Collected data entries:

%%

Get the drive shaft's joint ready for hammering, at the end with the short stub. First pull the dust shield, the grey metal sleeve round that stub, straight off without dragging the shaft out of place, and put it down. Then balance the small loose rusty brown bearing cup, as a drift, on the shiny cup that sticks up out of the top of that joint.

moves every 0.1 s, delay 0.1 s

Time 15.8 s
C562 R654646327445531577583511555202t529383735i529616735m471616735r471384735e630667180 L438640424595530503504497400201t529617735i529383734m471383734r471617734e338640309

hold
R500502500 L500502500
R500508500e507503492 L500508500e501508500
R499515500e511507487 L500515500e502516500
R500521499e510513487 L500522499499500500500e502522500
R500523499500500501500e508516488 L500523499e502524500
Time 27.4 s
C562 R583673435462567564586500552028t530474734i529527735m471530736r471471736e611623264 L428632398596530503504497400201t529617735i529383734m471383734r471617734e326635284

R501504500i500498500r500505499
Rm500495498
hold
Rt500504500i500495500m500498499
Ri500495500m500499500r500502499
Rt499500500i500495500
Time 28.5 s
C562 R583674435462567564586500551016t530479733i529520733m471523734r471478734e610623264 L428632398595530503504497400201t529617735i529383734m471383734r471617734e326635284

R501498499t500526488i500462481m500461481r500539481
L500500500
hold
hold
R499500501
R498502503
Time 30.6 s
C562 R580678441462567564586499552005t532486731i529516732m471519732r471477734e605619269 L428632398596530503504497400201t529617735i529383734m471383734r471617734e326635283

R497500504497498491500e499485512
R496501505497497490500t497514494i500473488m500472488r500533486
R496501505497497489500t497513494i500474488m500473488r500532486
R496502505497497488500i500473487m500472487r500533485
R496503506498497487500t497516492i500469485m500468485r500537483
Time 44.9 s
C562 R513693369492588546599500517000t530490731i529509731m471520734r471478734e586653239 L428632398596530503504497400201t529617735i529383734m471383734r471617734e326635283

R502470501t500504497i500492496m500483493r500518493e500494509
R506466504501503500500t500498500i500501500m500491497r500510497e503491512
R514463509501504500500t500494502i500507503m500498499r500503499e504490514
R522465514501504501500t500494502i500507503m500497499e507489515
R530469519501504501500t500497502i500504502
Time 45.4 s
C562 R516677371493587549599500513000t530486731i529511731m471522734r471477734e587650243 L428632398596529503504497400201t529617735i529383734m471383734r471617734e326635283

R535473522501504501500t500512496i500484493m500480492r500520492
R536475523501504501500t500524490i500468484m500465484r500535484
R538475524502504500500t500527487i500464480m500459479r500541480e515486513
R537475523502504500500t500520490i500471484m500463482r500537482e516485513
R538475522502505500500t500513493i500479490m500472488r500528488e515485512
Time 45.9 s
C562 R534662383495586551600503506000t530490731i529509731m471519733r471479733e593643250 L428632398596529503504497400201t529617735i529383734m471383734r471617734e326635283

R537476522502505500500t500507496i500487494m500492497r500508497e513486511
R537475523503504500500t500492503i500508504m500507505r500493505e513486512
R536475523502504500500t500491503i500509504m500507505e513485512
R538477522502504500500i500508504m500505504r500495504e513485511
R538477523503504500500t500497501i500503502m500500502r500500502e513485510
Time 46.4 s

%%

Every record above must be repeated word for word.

Get the drive shaft's joint ready for hammering, at the end with the short stub. First pull the dust shield, the grey metal sleeve round that stub, straight off without dragging the shaft out of place, and put it down. Then balance the small loose rusty brown bearing cup, as a drift, on the shiny cup that sticks up out of the top of that joint.

moves every 0.1 s, delay 0.1 s

Time 15.8 s
C562 R654646327445531577583511555202t529383735i529616735m471616735r471384735e630667180 L438640424595530503504497400201t529617735i529383734m471383734r471617734e338640309

hold
R500502500 L500502500
R500508500e507503492 L500508500e501508500
R499515500e511507487 L500515500e502516500
R500521499e510513487 L500522499499500500500e502522500
R500523499500500501500e508516488 L500523499e502524500
Time 27.4 s
C562 R583673435462567564586500552028t530474734i529527735m471530736r471471736e611623264 L428632398596530503504497400201t529617735i529383734m471383734r471617734e326635284

R501504500i500498500r500505499
Rm500495498
hold
Rt500504500i500495500m500498499
Ri500495500m500499500r500502499
Rt499500500i500495500
Time 28.5 s
C562 R583674435462567564586500551016t530479733i529520733m471523734r471478734e610623264 L428632398595530503504497400201t529617735i529383734m471383734r471617734e326635284

R501498499t500526488i500462481m500461481r500539481
L500500500
hold
hold
R499500501
R498502503
Time 30.6 s
C562 R580678441462567564586499552005t532486731i529516732m471519732r471477734e605619269 L428632398596530503504497400201t529617735i529383734m471383734r471617734e326635283

R497500504497498491500e499485512
R496501505497497490500t497514494i500473488m500472488r500533486
R496501505497497489500t497513494i500474488m500473488r500532486
R496502505497497488500i500473487m500472487r500533485
R496503506498497487500t497516492i500469485m500468485r500537483
Time 44.9 s
C562 R513693369492588546599500517000t530490731i529509731m471520734r471478734e586653239 L428632398596530503504497400201t529617735i529383734m471383734r471617734e326635283

R502470501t500504497i500492496m500483493r500518493e500494509
R506466504501503500500t500498500i500501500m500491497r500510497e503491512
R514463509501504500500t500494502i500507503m500498499r500503499e504490514
R522465514501504501500t500494502i500507503m500497499e507489515
R530469519501504501500t500497502i500504502
Time 45.4 s
C562 R516677371493587549599500513000t530486731i529511731m471522734r471477734e587650243 L428632398596529503504497400201t529617735i529383734m471383734r471617734e326635283

R535473522501504501500t500512496i500484493m500480492r500520492
R536475523501504501500t500524490i500468484m500465484r500535484
R538475524502504500500t500527487i500464480m500459479r500541480e515486513
R537475523502504500500t500520490i500471484m500463482r500537482e516485513
R538475522502505500500t500513493i500479490m500472488r500528488e515485512
Time 45.9 s
C562 R534662383495586551600503506000t530490731i529509731m471519733r471479733e593643250 L428632398596529503504497400201t529617735i529383734m471383734r471617734e326635283

R537476522502505500500t500507496i500487494m500492497r500508497e513486511
R537475523503504500500t500492503i500508504m500507505r500493505e513486512
R536475523502504500500t500491503i500509504m500507505e513485512
R538477522502504500500i500508504m500505504r500495504e513485511
R538477523503504500500t500497501i500503502m500500502r500500502e513485510
Time 46.4 s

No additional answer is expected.